Moonrise, Charlotte, North Carolina
2021/06/25. (revisiting 2018/05/01)
I made this photo using a TMB 92SS refractor (telecompressed to 402mm) and a Canon 6D during a residency at Wild Acres in 2018 where I was working on a project which is still creeping toward completion. On May 1, the barely-beyond-full Moon rose just before 10:00 PM a few degrees north of Charlotte, North Carolina, as seen from Stepps Gap adjacent Mount Mitchell State Park. City center is 89.2 miles away and 5,380 feet lower. I just lately got to talking about the geometry of that shot with some neighbors and thought it well past time I worked up a good image from the night's take. I was really up there to determine how to measure the azimuth of the rising Moon given such severe refraction and deep (for non-aviators) depression of the horizon. Anyway, I lined up three images made about 4m30s apart with the lights of Charlotte in a fourth and composited them. There's a ton of atmospheric extinction involved; a typical and useful exposure for Charlotte was 4s, ISO 800, at F4. That also works for the very low Moon but is too long after the Moon gets up a bit. It's not a simple problem.
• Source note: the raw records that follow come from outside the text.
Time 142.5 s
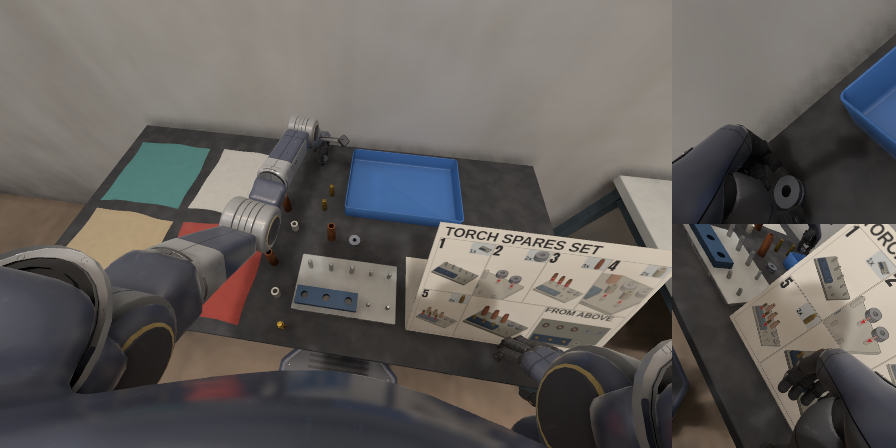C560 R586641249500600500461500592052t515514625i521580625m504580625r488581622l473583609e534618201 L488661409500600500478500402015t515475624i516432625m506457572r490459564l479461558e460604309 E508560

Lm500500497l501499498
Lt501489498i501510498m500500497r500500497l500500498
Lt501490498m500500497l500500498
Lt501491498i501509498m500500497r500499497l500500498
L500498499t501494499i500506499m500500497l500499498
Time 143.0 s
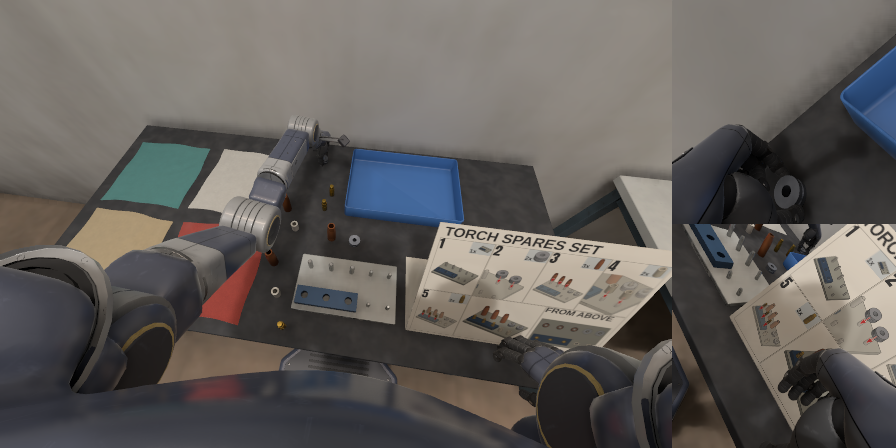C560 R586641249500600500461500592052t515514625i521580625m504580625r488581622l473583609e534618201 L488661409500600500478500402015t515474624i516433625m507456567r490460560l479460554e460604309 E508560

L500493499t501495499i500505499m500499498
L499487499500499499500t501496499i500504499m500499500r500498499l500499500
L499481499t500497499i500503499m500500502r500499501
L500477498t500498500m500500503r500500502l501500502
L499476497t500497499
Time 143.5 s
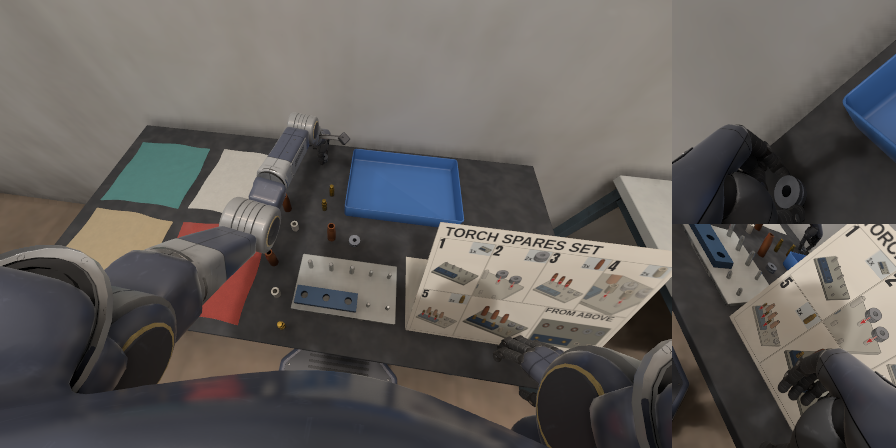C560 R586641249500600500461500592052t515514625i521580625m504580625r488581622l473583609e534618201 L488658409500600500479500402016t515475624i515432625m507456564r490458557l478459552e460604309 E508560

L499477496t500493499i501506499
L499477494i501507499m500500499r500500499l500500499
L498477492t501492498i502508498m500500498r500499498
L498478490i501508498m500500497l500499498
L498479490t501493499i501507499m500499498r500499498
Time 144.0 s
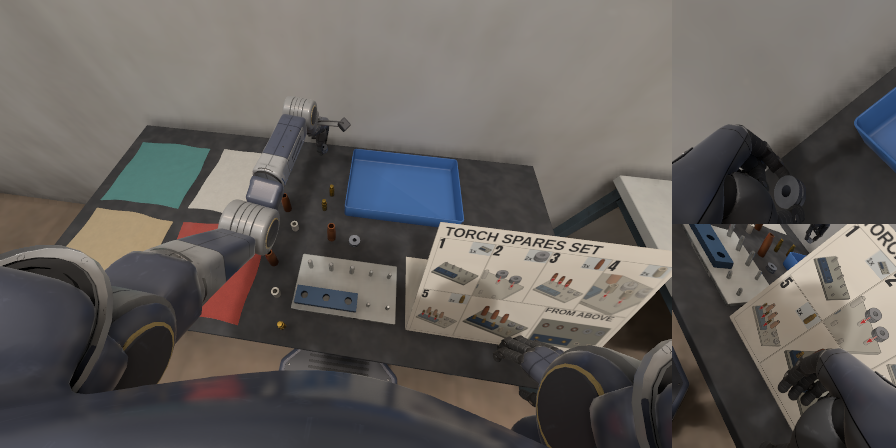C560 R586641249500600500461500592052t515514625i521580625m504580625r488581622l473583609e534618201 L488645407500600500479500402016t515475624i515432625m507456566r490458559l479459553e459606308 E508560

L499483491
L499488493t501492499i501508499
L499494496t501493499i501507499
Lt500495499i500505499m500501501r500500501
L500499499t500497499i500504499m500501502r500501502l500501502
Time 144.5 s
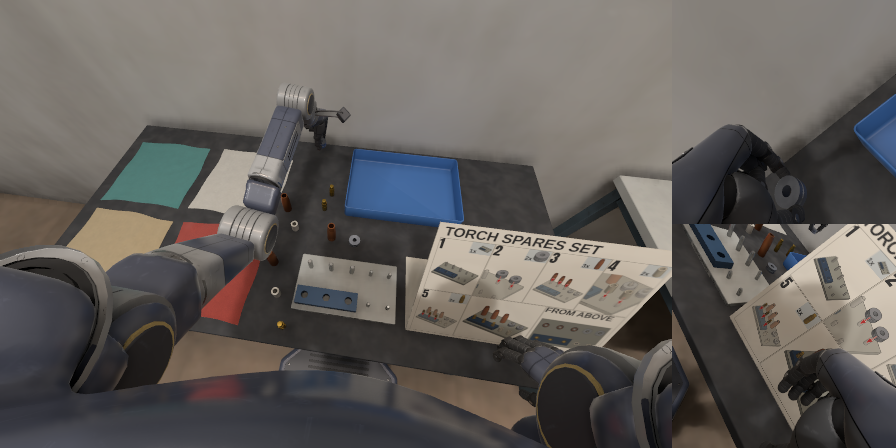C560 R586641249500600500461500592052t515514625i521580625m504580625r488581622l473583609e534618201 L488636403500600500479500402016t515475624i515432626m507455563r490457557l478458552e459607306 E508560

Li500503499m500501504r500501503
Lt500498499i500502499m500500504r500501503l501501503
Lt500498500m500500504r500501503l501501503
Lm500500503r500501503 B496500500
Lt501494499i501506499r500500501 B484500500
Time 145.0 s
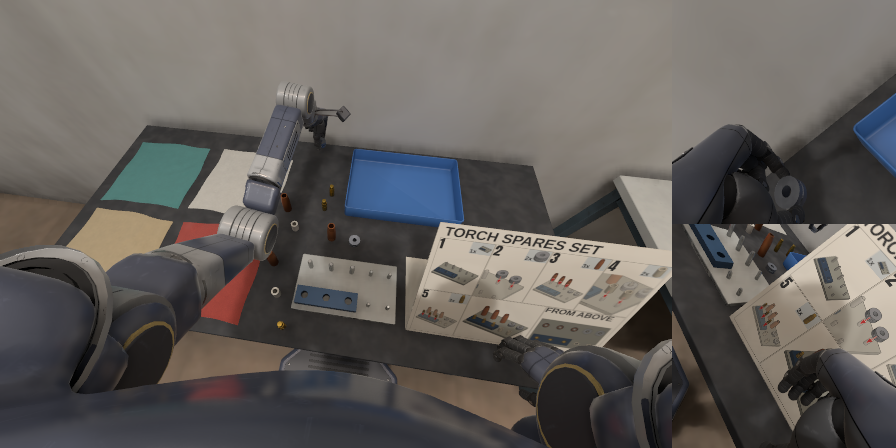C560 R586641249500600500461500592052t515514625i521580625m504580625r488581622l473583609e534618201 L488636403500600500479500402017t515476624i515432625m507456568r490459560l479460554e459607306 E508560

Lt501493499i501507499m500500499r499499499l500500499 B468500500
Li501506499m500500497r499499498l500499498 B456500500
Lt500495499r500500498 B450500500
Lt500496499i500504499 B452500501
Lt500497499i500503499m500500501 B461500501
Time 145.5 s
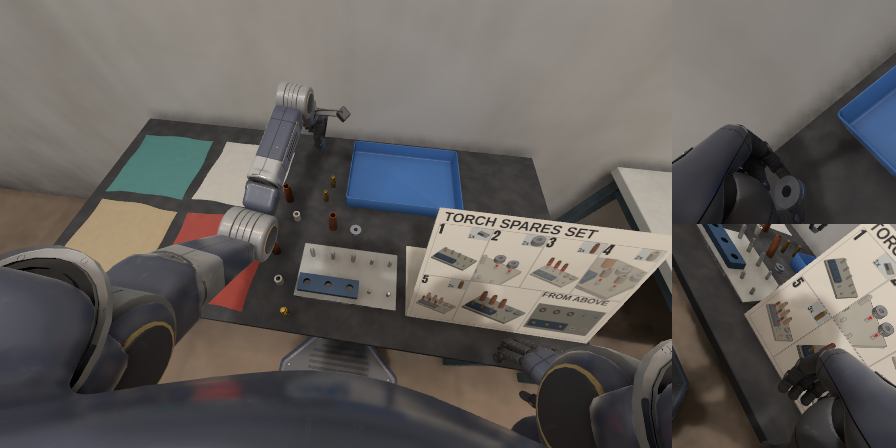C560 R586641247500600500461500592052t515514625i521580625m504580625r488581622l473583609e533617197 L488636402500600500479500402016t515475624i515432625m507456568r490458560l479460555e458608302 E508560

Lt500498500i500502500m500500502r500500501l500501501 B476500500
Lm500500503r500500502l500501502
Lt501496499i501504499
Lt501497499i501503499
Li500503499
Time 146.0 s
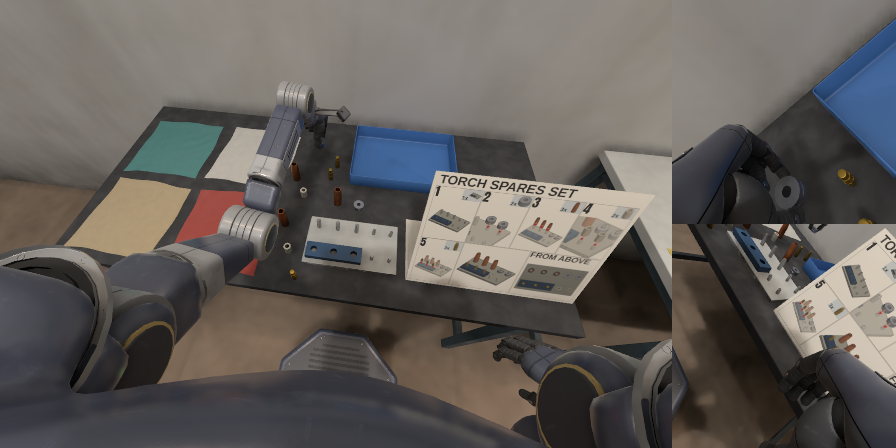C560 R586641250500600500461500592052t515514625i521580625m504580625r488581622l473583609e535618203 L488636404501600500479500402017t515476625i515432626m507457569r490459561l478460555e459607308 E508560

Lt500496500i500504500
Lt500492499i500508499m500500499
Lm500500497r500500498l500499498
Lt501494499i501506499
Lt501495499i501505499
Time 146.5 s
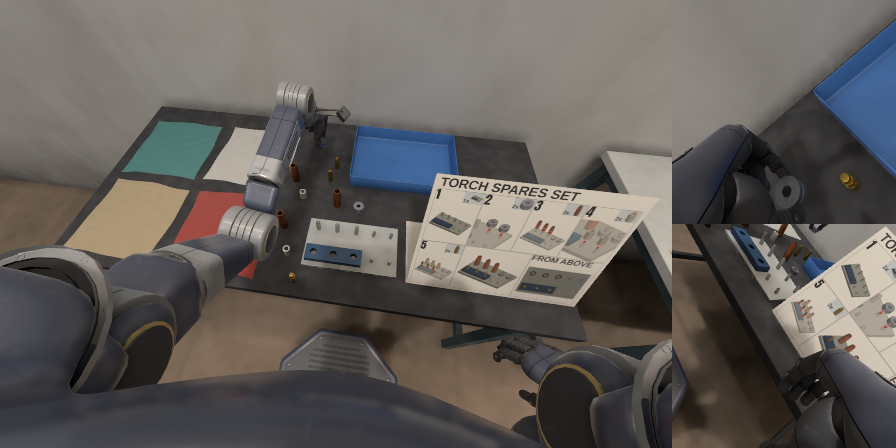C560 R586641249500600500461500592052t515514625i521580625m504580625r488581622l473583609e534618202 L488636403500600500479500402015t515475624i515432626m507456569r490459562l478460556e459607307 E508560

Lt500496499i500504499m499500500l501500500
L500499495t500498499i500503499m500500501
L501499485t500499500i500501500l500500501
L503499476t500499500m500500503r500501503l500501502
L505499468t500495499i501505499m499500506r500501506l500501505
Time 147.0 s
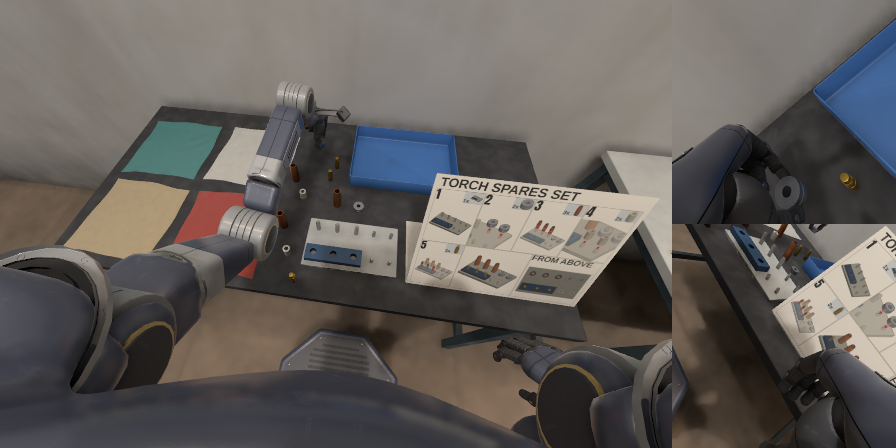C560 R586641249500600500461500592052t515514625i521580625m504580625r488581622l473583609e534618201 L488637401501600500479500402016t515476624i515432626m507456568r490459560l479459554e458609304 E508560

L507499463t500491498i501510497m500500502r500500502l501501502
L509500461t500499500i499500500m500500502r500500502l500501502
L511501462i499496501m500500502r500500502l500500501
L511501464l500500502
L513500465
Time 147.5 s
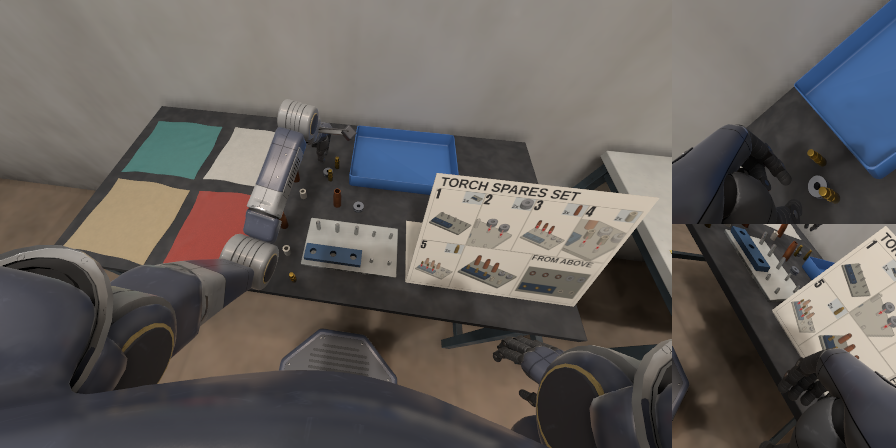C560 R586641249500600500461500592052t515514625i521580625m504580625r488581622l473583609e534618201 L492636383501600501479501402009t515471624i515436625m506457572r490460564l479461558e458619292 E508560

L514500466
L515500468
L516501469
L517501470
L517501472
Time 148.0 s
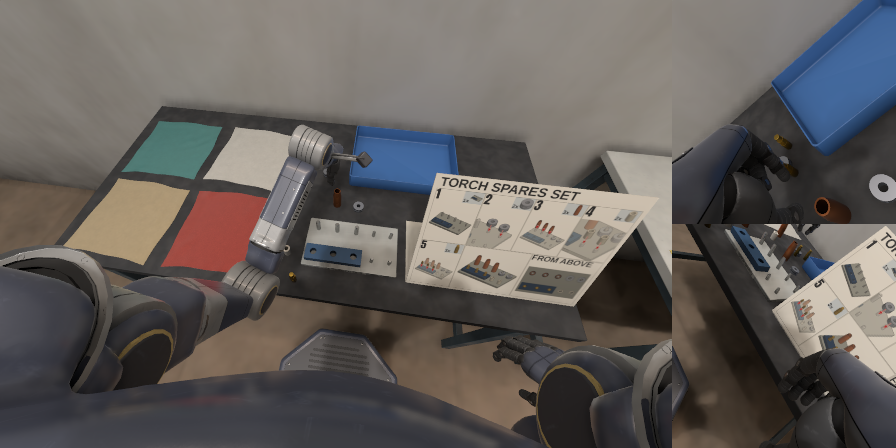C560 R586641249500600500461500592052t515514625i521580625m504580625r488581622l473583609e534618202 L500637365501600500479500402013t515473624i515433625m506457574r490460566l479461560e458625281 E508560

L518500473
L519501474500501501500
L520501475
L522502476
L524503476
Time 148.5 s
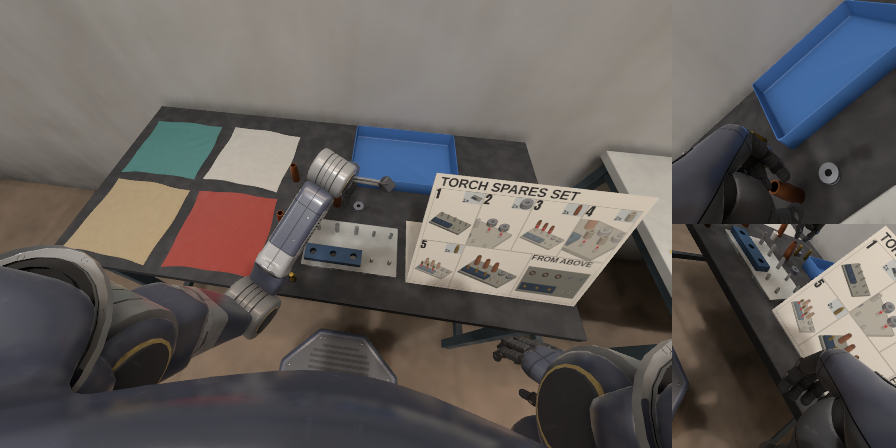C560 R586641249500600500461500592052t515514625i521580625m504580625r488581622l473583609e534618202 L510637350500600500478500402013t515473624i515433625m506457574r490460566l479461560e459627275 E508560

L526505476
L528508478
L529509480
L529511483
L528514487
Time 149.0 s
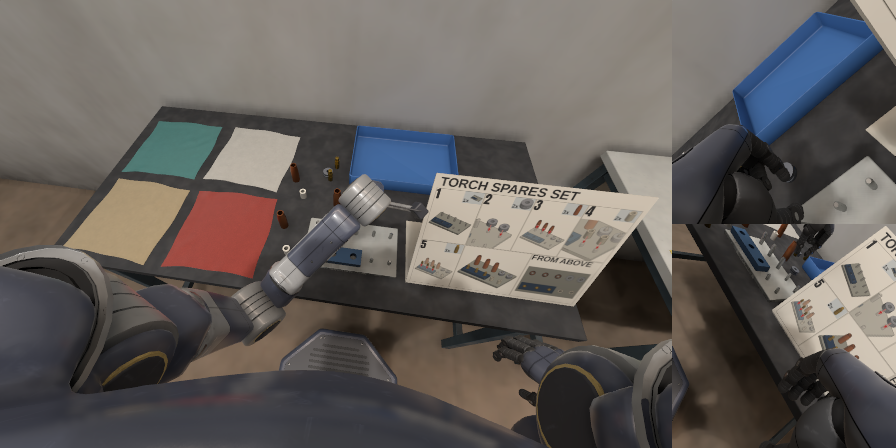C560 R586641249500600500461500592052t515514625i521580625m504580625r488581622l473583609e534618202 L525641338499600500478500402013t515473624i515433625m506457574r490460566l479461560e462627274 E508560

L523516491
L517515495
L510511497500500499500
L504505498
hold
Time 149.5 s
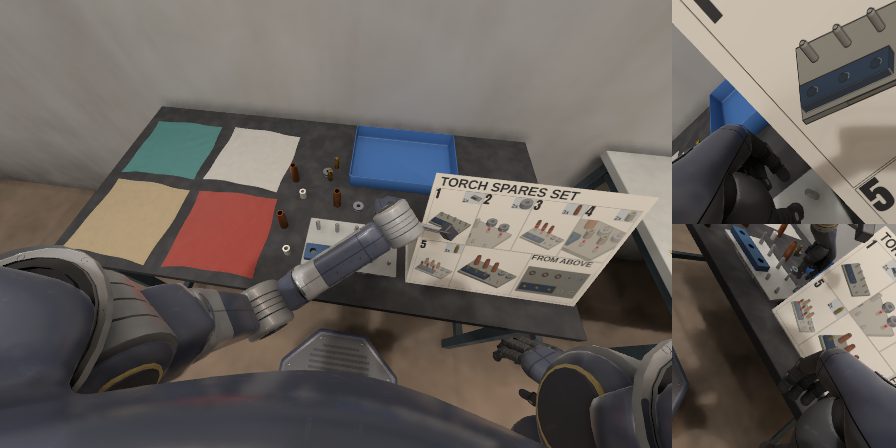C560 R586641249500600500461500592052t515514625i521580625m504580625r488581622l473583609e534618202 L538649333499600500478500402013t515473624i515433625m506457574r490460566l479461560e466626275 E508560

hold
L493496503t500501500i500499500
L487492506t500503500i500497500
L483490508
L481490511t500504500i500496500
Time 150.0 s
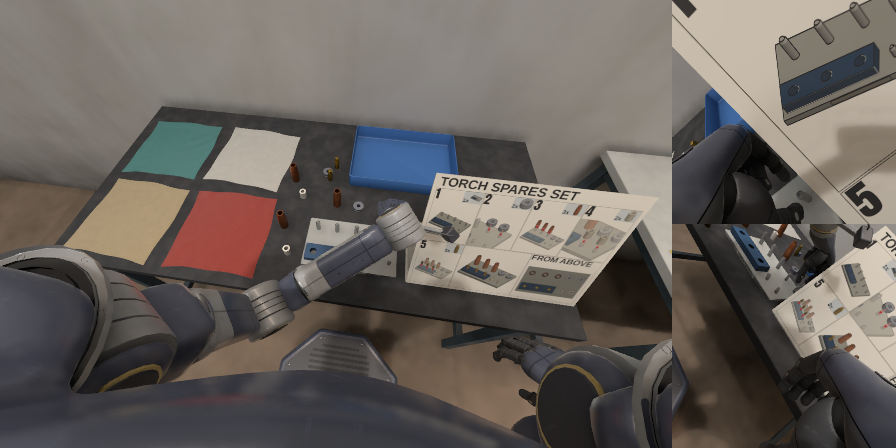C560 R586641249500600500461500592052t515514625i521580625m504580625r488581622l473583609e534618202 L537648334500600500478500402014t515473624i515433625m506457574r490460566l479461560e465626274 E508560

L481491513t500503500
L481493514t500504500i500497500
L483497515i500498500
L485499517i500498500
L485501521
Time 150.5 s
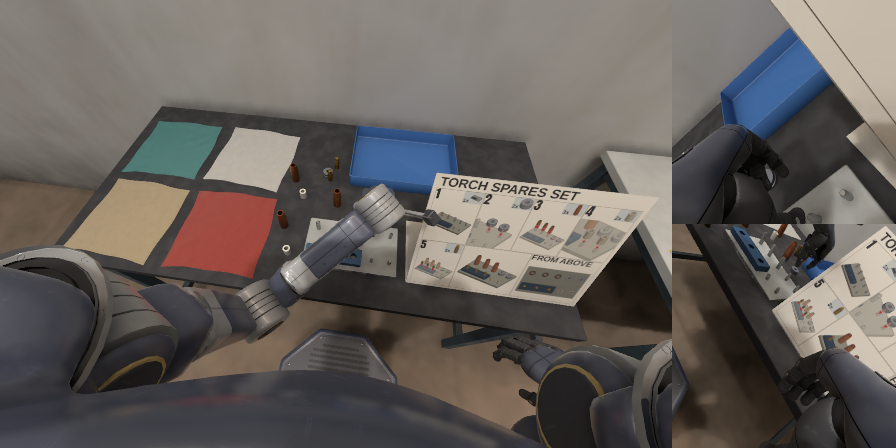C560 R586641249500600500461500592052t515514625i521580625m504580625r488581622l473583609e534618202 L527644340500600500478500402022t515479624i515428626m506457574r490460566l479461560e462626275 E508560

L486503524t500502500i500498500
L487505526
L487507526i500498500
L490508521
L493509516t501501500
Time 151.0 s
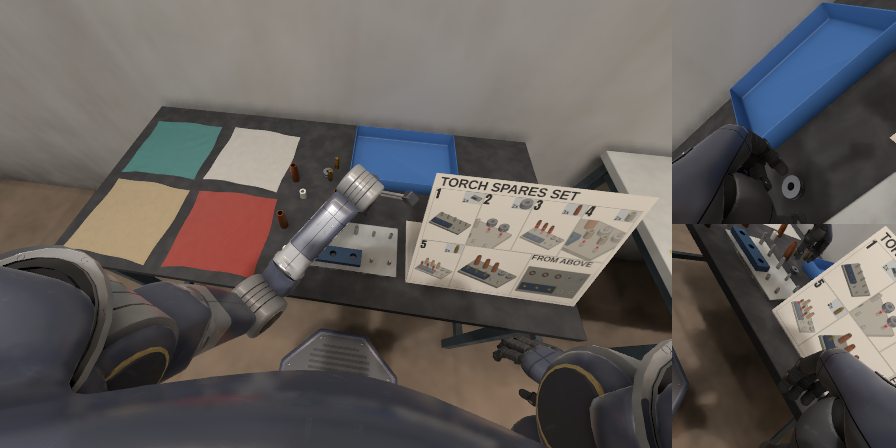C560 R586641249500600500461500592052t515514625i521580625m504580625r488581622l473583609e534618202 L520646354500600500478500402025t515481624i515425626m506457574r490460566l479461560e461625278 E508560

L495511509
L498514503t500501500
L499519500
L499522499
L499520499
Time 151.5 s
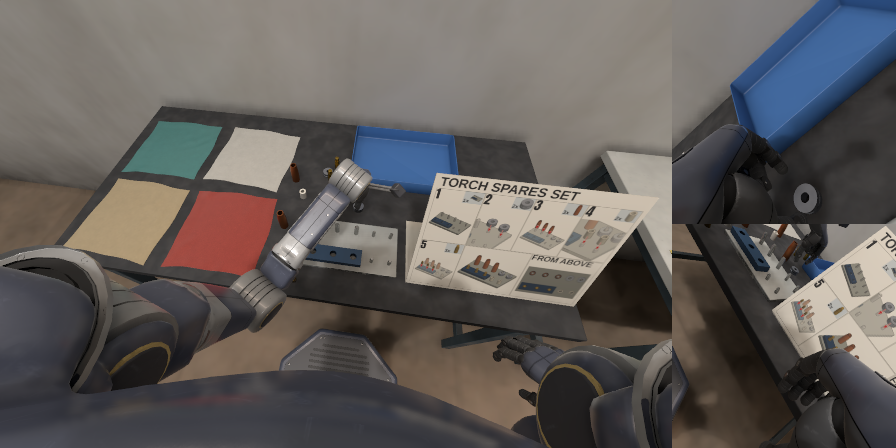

There is a lot of refraction. Note that not just the shape of the rising Moon but the alignments of the consecutive images change. The lowest two do not align with the upper images. The very low, highly refracted rising Moon "scoots" sideways a tidge as it moves through the first degree or two above the horizon, then things get more familiar.
Later that same night:
28mm. Jupiter at top.
TMB92SS, 10s, ISO 3200.
My deep-sky photos are made with a variety of sensors and optics. Deepest images come now from a ZWO ASI1600MM Cooled Pro CMOS camera, an ASIair (model 1) and sometimes one of several laptops. A good many images come from an unmodded Canon 6D but a lot more will be coming from an R6. Video and video extracts begin in a Canon EOS M, usually running in crop mode via Magic Lantern firmware (but the 6D and especially the R6 will probably see more use). Telescopes include an AT10RC, an Orion 10" F4 Newtonian, and a pair of apochromats: a TMB92SS and a AT65EDQ. A very early Astro-Physics 5" F6 gets some use, too. So do lots of camera lenses on both the ASI1600 and on the Canons. A solar Frankenscope made using a 90mm F10 Orion achromat and the etalon, relay optics, and focuser from a Lunt 60 feeding a small ZWO camera will see more action as the Sun comes back to life (Autostakkart!3 is my current fav for image stacking). Mounts include an iOpton SkyTracker (original model), a bargain LXD-55, a Losmandy G11 (492 Digital Drive), and an Astro-Physics Mach1. PixInsight does most of the heavy lifting; Photoshop polishes. Some of the toys are more or less permanently based in New Mexico. I desperately hope to get back soon.